Anger hardened her. “And what has the god bid you?”
“To draw you to his Mountain.”
The wind tore past her, sending a cascade of pebbles skittering down the cliff. “He orchestrated all of this, didn’t he. The deal I made. Niren’s death. Ileem—Ileem’s betrayal.”
She felt, rather than saw, Rudion’s smile. “Do you want to know what became of your prince?”
She bit her lip so hard she tasted blood and didn’t answer.
“He’s dead. Does that please you?”
Her traitorous heart wrenched and she wheeled on the spirit. “Why are you here? I’m doing what you want. I’m going to the Mountain. Leave me—I have no use for shadows.”
Rudion lifted his hand and traced her cheek with one taloned finger. It bit into her skin. “I can take you to the god. I can bear you to the Mountain. Tonight. You need wait no longer to avenge yourself on him.” His wings rustled in the wind. His sword gleamed white.
“I’m not goinganywherewith you,” she spat.
He hissed, showing his teeth, jagged and broken. “You will be sorry. You are the only one Tuer needs. I will not ask so politely again.”
She took a breath and he was gone, nothing but the wind and the stars and her two sleeping companions with her on the mountain.
She woke to blinding sunlight pouring over the peaks, uncertain if her encounter with Rudion had been a dream. Morin and Tainir were already up, busy breaking camp, and Eda crawled hurriedly from her bedroll. Despite the sun, it was freezing.
On the edge of the cliff, where she had stood last night, rested a single black feather. She shuddered. “We should go,” she told Morin. “As quick as we can.”
He caught her apprehension and nodded, calling the ayrrah down from their trees. He showed Eda how to saddle Filah, which was not very different from saddling a horse, and she was surprised when he told her he’d made the saddle himself.
“Is there anything you don’t know how to do?”
“Rule an Empire—but I suppose that makes two of us.”
She scowled and punched his arm, belatedly realizing he was teasing her. Her cheeks warmed.
He rubbed his arm and laughed. “I suppose I had that coming.”
Minutes later, the other ayrrah saddled, they all launched into the air.
They flew into the wind that tasted like lightning, like freedom, but fear bit at Eda in a way it hadn’t yesterday.

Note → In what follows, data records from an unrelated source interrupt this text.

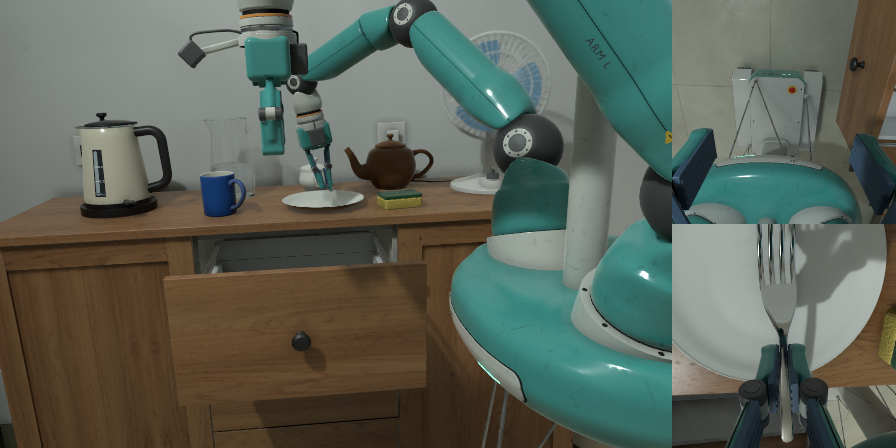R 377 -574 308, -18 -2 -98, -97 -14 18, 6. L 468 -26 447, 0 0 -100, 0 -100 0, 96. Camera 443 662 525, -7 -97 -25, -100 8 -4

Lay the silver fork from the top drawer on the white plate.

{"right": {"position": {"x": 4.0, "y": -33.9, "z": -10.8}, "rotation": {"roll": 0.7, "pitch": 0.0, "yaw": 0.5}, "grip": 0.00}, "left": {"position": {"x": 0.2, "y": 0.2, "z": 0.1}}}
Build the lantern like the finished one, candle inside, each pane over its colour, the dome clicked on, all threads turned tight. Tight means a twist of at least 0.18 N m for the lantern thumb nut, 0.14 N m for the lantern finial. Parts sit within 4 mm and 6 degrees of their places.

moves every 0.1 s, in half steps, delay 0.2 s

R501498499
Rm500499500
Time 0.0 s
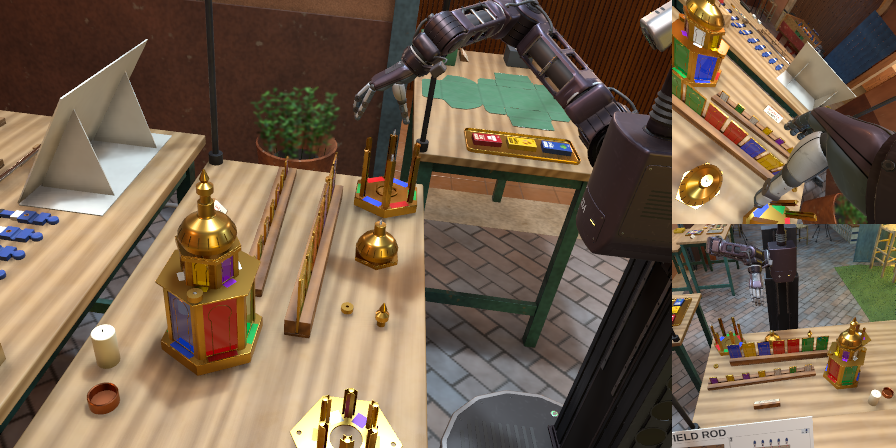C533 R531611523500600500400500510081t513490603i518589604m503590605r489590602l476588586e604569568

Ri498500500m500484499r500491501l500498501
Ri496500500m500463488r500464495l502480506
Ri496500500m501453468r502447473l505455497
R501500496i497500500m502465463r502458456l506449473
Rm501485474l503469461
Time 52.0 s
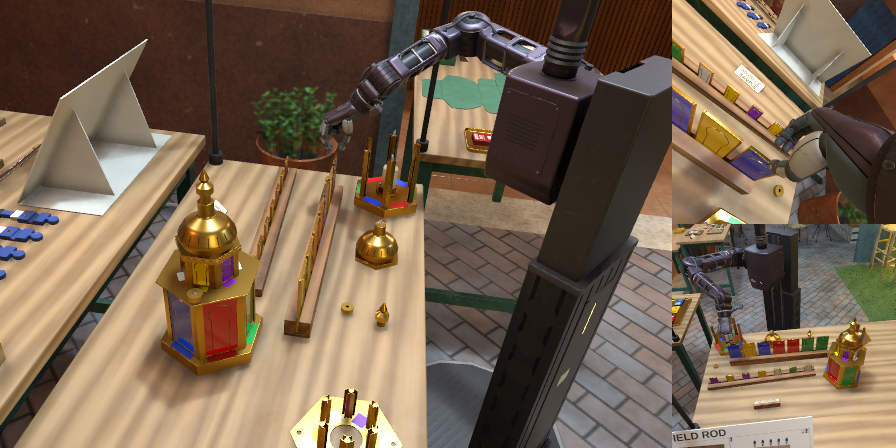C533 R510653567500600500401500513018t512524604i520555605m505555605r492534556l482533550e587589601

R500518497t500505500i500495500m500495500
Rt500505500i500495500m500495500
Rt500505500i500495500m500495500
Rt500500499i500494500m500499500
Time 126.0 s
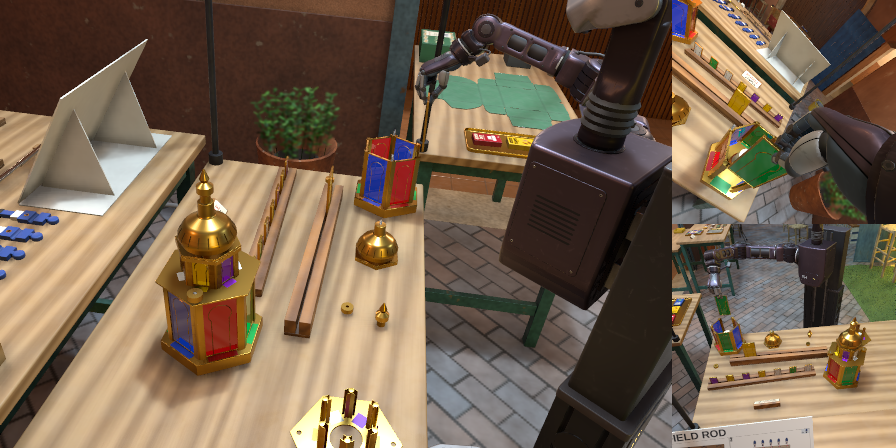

She couldn’t stop looking over her shoulder.
Behind them, the horizon glinted dark, and sometimes Eda thought she saw black wings and a fiery crown. But it must have been a trick of the light—every time she blinked, it was gone.

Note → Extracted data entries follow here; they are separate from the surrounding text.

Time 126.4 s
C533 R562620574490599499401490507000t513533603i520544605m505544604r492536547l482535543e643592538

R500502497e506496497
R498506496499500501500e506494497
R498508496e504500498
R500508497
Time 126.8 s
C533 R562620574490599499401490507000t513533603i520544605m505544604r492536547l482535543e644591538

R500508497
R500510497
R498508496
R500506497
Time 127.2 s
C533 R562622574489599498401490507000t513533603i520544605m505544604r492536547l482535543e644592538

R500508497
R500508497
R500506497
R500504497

Tainir sang as they flew, her fingers busy hand-knitting something from a skein of bright blue yarn. Morin pulled parchment and charcoal from his pack, and somehow had the coordination to sketch the landscape below, unconcerned with the plummeting drop.

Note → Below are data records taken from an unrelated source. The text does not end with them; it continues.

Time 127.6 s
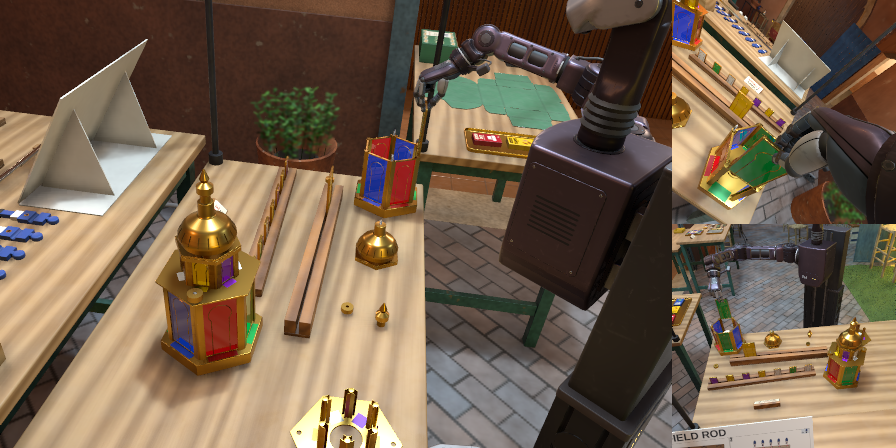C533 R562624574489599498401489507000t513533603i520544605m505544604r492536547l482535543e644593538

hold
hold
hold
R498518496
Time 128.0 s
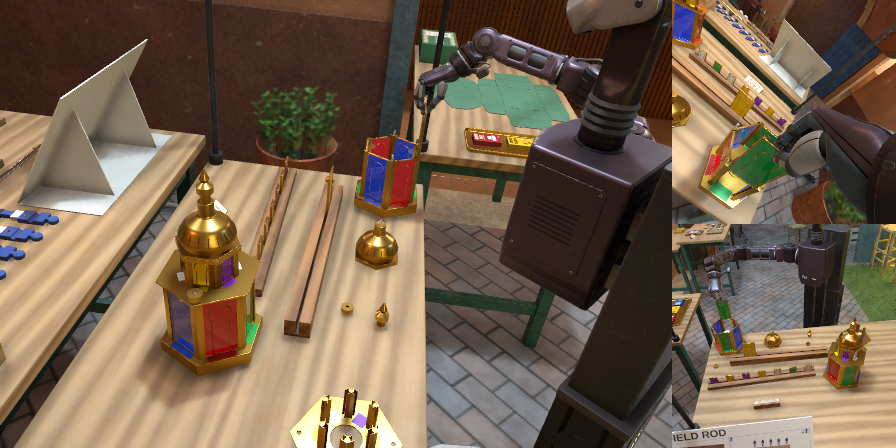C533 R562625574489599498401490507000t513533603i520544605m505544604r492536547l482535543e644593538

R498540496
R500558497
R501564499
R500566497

The ayrrah set them down in a high meadow a little before noon and flew off to hunt. Tainir left to do some hunting of her own, which surprised Eda, considering the face she’d made last night at the mention of it.
But Morin just smiled, shaking his head. “She’s prouder of her hunting ability than you would think.”
The two of them built a fire, or rather Morin did after Eda awkwardly told him she didn’t know how. He didn’t tease her about this, just explained everything as he was doing it, and assured her she’d be an expert in no time.
With the fire lit, there was nothing else to do besides wait for Tainir. Morin sprawled on his back in the grass and stared up at the sky. Eda watched him, unsure why she felt so uncomfortable being alone with him. Her glance flitted often to the patch of darkness on the horizon, her skin crawling at the memory of Rudion’s words.
“What is it like, to talk with the ayrrah?”
“It’s like talking to the wind and having it listen.”
“What do they say to you?”
Morin rolled onto his side and propped himself up on one elbow so he could look at her. “Nothing in words. It’s more like … images. Emotions. Sometimes flashes of color.”